The reason that neutrino oscillations prove that neutrinos have mass is a little more subtle. We already knew there are three "flavor" neutrino states (electron, muon, tau), which we thought were fixed. But if a neutrino oscillates between these, that requires that a neutrino is actually a linear combination of these three states, and hence there must exist a separate basis of neutrino states which ARE fixed. The only way to do that is if these separate three states are mass states, which must be fixed because of conservation of energy. So, a neutrino is created in the sun with a definite mass state and possibly definite flavor state, but as it travels the mass cannot change, and so the flavor must oscillate.

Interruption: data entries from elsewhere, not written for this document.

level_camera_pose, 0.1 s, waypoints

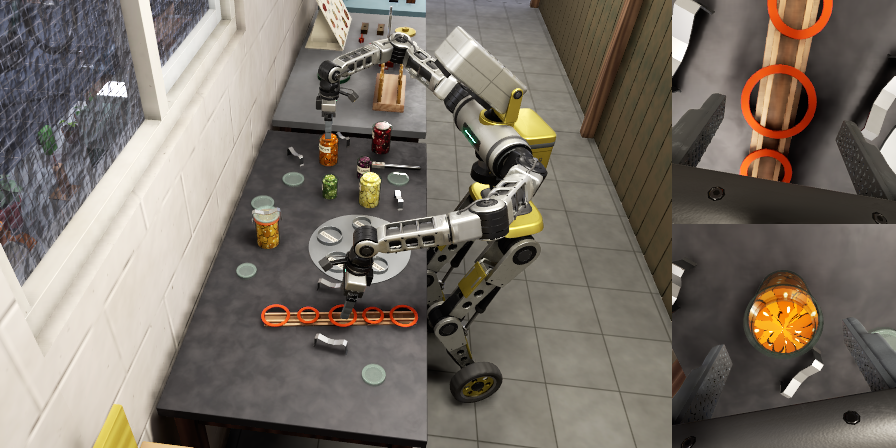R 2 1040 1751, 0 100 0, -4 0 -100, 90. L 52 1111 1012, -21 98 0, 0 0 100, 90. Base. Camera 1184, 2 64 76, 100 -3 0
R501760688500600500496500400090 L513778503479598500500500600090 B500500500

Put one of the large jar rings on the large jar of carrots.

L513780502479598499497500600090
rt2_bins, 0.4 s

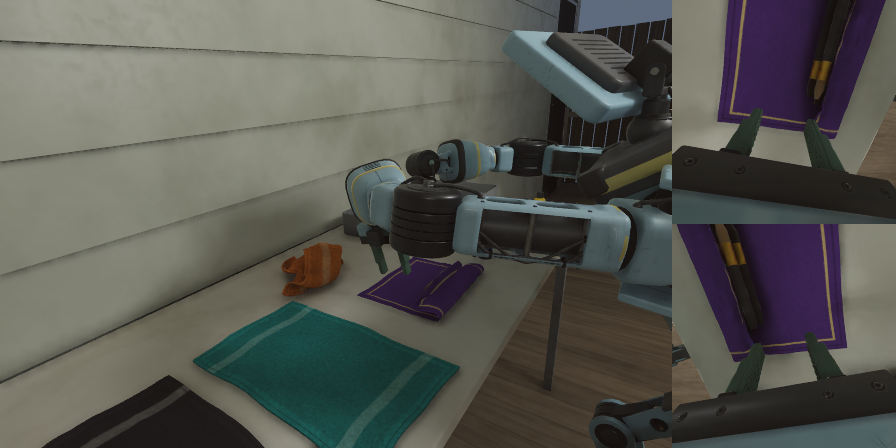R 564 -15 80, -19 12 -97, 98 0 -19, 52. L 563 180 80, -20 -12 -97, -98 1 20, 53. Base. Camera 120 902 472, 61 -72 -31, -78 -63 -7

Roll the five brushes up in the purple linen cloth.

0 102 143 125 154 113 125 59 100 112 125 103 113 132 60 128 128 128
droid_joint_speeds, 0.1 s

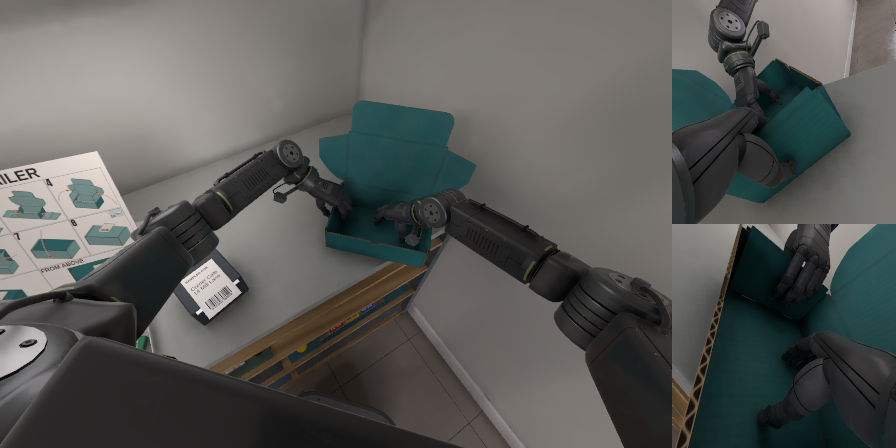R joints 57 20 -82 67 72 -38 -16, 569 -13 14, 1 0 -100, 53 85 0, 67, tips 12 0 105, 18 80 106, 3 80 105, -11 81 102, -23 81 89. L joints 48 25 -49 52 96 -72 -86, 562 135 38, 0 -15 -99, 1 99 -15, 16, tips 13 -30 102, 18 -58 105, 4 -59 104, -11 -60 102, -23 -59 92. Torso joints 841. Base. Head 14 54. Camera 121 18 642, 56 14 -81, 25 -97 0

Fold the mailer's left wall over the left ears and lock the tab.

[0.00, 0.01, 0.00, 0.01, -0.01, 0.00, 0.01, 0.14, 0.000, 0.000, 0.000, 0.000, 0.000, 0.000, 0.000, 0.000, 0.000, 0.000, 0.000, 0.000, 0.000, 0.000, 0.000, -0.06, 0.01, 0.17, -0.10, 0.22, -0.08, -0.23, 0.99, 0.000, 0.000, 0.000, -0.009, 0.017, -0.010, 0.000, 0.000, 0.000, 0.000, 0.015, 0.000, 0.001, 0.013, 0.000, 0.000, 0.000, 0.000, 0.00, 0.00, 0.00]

A similar relation between mass and flavor exists for the quarks.
Well then, my compliments to kdawson for showing the way and doing some actual editing.
Today's weather forcast calls for airborne swine throughout the country, and a blizzard localized to Hell.
In other news, CERN scientists stated that they would have detected 90% more neutrinos, except some jackass was playing an MP3 on the data collecting computer, which happened to be running Vista.
Obviously, photons move at the speed of light (by definition). But if they too have 'immeasurably small', not 'zero' mass, that has some rather interesting implications for physics, does it not? [Disclaimer: IAAP, although I don't work in this area.]
Just to clarify, when you talk about photons having mass, you mean nonzero rest mass. Photons already behave in many ways as though they have mass because they have energy.
I think the short answer is: if photons had mass, even small mass, then EM radiation would be dispersive in a vacuum, i.e., different wavelengths would travel at different speeds. I don't think this has been observed. A recent article did report something along those lines, but I didn't see any mention of nonzero-rest-mass photons as an explanation. Rather, they're interpreting the results as a possible verification of one of the predictions of string theory: that high-energy photons induce spacetime lensing that slows them down ever-so-slightly compared to their low-energy counterparts. Hey, who knows -- maybe someone could come up with a nonzero-mass photon theory to explain the results. Or maybe the string theorists are doing that already. I don't know -- like I said, I don't work in this area. Has anyone looked for similar alternative states in photons? See above.